Pouczeni licznymi wpisami na forach i nauczeni doświadczeniem własnym, że wychodzenie na piechotę z dużych miast to mitręga i strata czasu, pojechaliśmy autobusem 170A, do Italica. Odjazd z Estacion de Autobusas przy Plaza de Armas co pół godziny, stanowisko 41.
Italica – kliknij tutaj
Reszta miasta leży pod dzisiejszą mieściną Santipoce. Italica przez wieki służyła za źródło gotowego materiału budowlanego, ale to co się uchowało i tak robi wrażenie.
To pierwsze spotkanie ze starożytnym Rzymem, który będzie nam towarzyszył w drodze na północ przez kilkaset kilometrów.
Szybkie zwiedzanie, zakup wody i ruszamy na nasze czwarte Camino. Jakie będzie?
Pierwsze kilometry wzdłuż drogi, ruch samochodowy spory. W końcu wchodzimy na gruntową drogę, która prowadzi prosto, przez odkrytą przestrzeń, prawie do Guillena.
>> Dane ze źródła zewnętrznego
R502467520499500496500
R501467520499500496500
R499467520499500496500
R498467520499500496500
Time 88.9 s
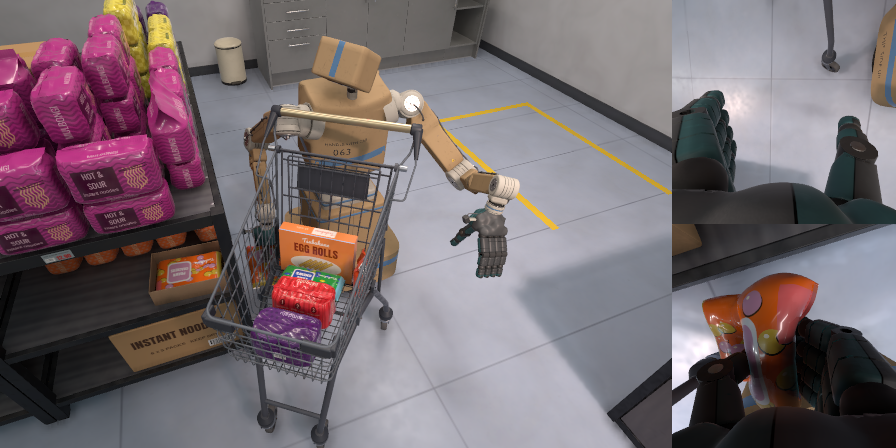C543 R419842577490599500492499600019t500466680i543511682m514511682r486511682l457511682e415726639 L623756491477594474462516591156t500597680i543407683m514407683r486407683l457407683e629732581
Po drodze sławny potok, który opisuje wiele osób – da się przejść czy trzeba będzie iść do drogi? To zależy od pogody. Można się przeprawić po belce metalowej albo dołem po kamieniach i starych kaflach. Idę dołem, bo belka jest wąska, boję się spaść. Już prawie na drugim brzegu trzeba się zgiąć z plecakiem pod nisko wiszącą gałęzią, no i ląduję w błocie. Woda wlewa mi się do butów. Robimy sobie przerwę w tym jedynym miejscu z odrobiną cienia. Myję z grubsza buty w kałuży, zmieniam skarpety. No, ładnie Andaluzja wita pielgrzymów. Przecież przez to bajorko prowadzi oficjalna trasa. Trzeba by te gałęzie przyciąć.
Etap monotonny, prosta odkryta droga do widocznego z daleka białego miasteczka Guillena.
Guillena
Idziemy do chwalonego albergue Luz de Camino (zobacz na mapie). Wita nas hospitalera Pilar ściskając w progu. Sześć euro od osoby za osobny przyjemny pokoik. Miły albergue, fajna atmosfera, duży stół, przy którym trwają pierwsze zapoznania się na trasie. Można sobie zrobić kawę, herbatę, posiedzieć wspólnie. Taras na dachu. Stawiam umyte buty w słońcu. Poznajemy w kolejce do kamiennej tary do prania emerytowaną nauczycielkę z północnej Norwegii. Opowiada o życiu na północy. Mówi, że mają taki żart dla cudzoziemców: „Lato u nas jest tak krótkie, że po prostu przysiadam na sankach i czekam aż minie”.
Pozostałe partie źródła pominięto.